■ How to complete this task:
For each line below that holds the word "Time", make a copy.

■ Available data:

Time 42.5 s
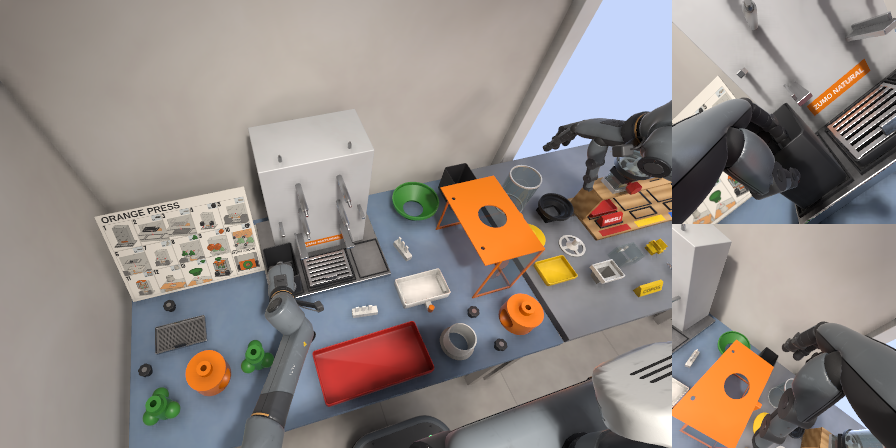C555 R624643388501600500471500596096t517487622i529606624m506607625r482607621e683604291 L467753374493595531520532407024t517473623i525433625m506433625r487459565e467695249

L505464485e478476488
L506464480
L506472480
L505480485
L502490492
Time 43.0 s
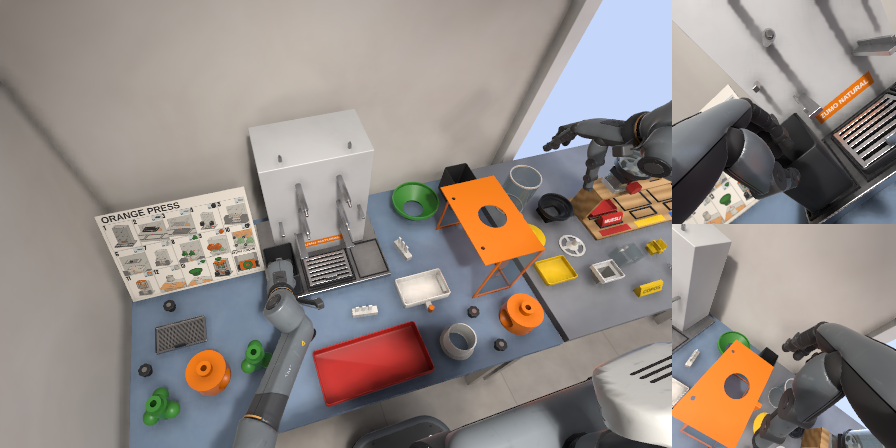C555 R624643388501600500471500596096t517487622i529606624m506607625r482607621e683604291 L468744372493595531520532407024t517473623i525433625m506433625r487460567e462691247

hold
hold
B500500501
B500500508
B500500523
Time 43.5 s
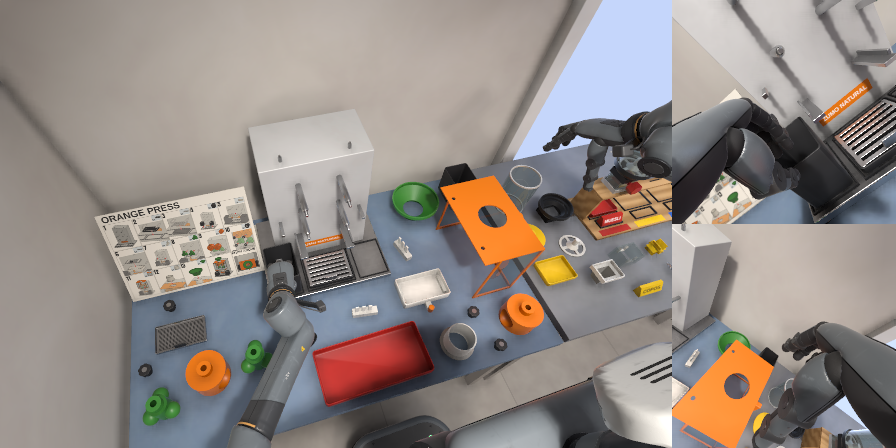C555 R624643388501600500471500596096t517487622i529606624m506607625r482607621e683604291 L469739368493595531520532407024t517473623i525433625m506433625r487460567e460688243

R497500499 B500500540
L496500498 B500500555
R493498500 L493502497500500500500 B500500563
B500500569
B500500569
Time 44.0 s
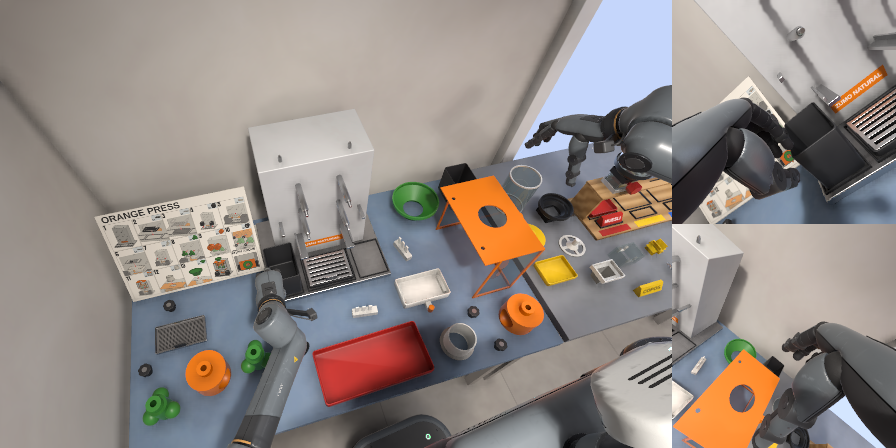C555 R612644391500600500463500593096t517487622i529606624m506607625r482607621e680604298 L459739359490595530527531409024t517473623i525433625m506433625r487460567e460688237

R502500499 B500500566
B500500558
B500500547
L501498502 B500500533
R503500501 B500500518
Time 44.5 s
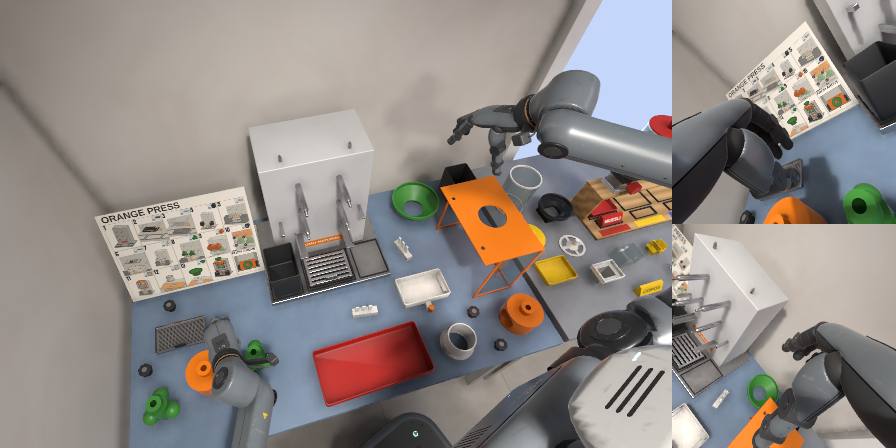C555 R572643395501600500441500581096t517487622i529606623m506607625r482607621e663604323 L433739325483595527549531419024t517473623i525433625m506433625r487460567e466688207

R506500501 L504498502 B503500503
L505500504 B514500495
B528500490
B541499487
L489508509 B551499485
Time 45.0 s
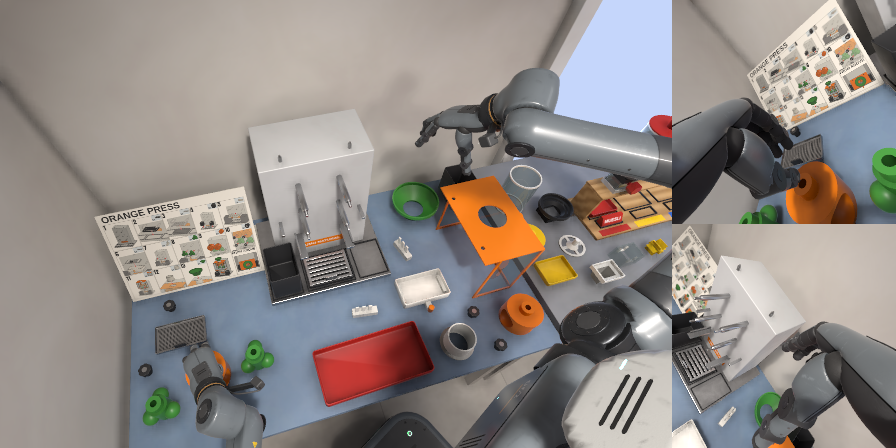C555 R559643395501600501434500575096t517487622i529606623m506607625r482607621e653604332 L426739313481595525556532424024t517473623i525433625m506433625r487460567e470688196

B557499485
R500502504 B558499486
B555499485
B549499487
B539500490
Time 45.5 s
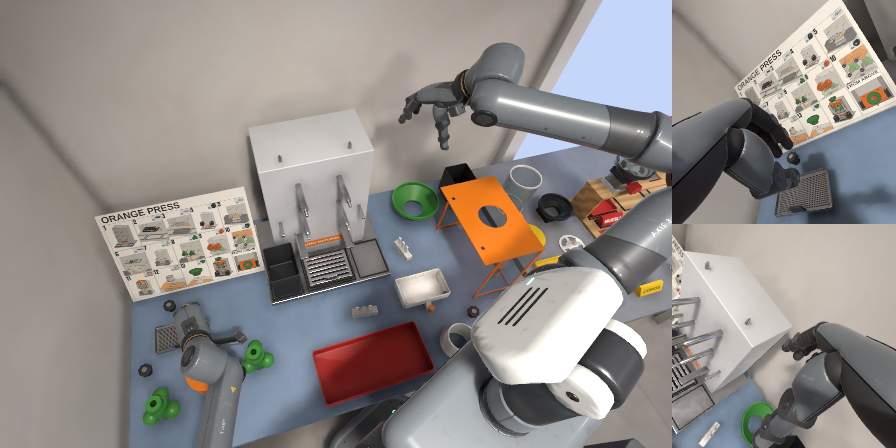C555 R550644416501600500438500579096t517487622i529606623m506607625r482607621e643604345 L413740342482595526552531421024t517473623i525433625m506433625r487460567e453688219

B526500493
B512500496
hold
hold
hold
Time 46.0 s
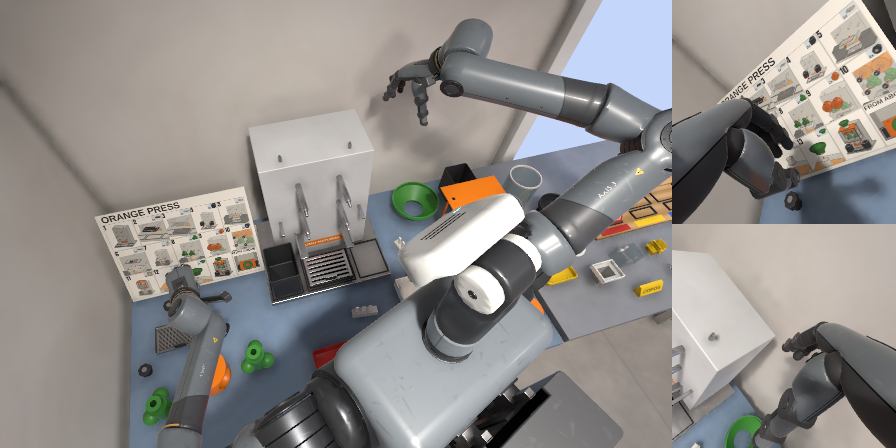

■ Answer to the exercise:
Time 42.5 s
Time 43.0 s
Time 43.5 s
Time 44.0 s
Time 44.5 s
Time 45.0 s
Time 45.5 s
Time 46.0 s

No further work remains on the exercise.